---
title: "Revamping the nightingales spreadsheet"
output: html_notebook
---

After talking today, we decided that we were going to change how the spreadsheet that organized and linked sequencing data produced by the Roberts Lab. This notebook begins that work by reworking the SeqID column, removing remenants of file name and the second of paired end reads as well as remaking the links to the files themselves.

First we read in the current Nightingales spreadsheet, as pulled from the Google sheets.

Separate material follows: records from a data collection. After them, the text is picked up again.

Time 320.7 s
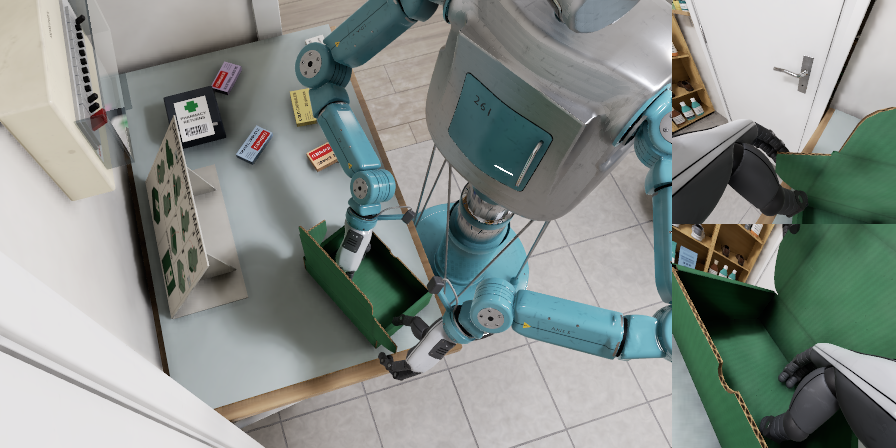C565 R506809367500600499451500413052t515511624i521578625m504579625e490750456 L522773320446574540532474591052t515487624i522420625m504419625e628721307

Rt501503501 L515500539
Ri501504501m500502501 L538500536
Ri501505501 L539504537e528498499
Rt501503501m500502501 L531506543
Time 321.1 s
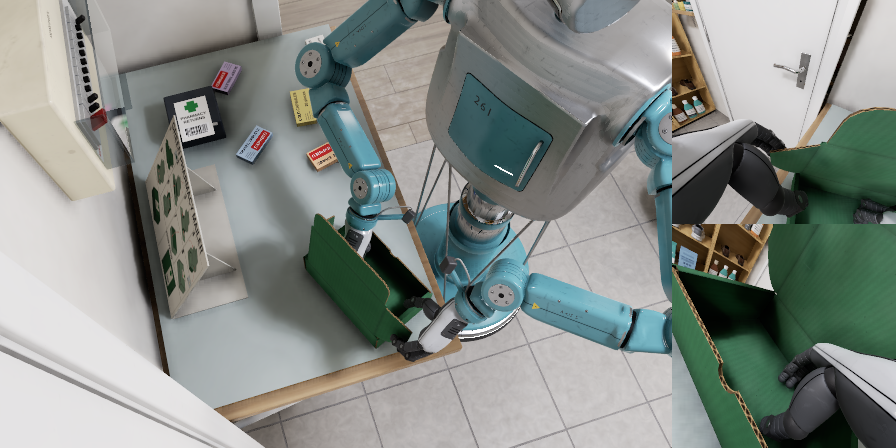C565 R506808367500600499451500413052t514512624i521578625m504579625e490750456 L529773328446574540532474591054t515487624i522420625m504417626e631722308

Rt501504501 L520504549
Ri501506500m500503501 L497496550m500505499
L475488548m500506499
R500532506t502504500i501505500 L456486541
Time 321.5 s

A quick head and dim command make sure it looks roughly correct, which it does. 

```{r}
library(readr)
read_csv("~/Documents/dmp/Nightingales - master.csv") -> night

head(night)
dim(night)
```

Below we strip out anything that looks like a file name by removing anything on the right side of the first . (ex. sequence.fasta.gz -> sequence)

Then we remove any existing text containing _R1, leaving just the Sequence ID (full example, sequence_R1.fasta.gz would first go to sequence_R1, and then just sequence)

Finally, we delete any rows which have the second of a pair of reads, as we no longer need these with the current format of the spreadsheet. 
```{r}
night$SeqID <- gsub("\\..*", "", night$SeqID)
night$SeqID <- gsub("_R1.*", "", night$SeqID)
night <- night[-which(grepl("_R2", night$SeqID) == TRUE),]
```


This... looks like a mess. The loop below iterates through all remaining rows of the data frame, first setting the working directory to the Nightingales directory corresponding to the species. I'm using a mounted version of Owl, so the directory structure may look a little odd. 

After it sets the working directory, it creates a temporary file list of all files within the working directory that correspond to the sequence ID. 

It then checks if the Length variable has a "PE", indicating that the reads are paired, and if that is the case, writes the two files to the URL 1/2 and File Location 1/2 columns, with the correct directory structure/http address.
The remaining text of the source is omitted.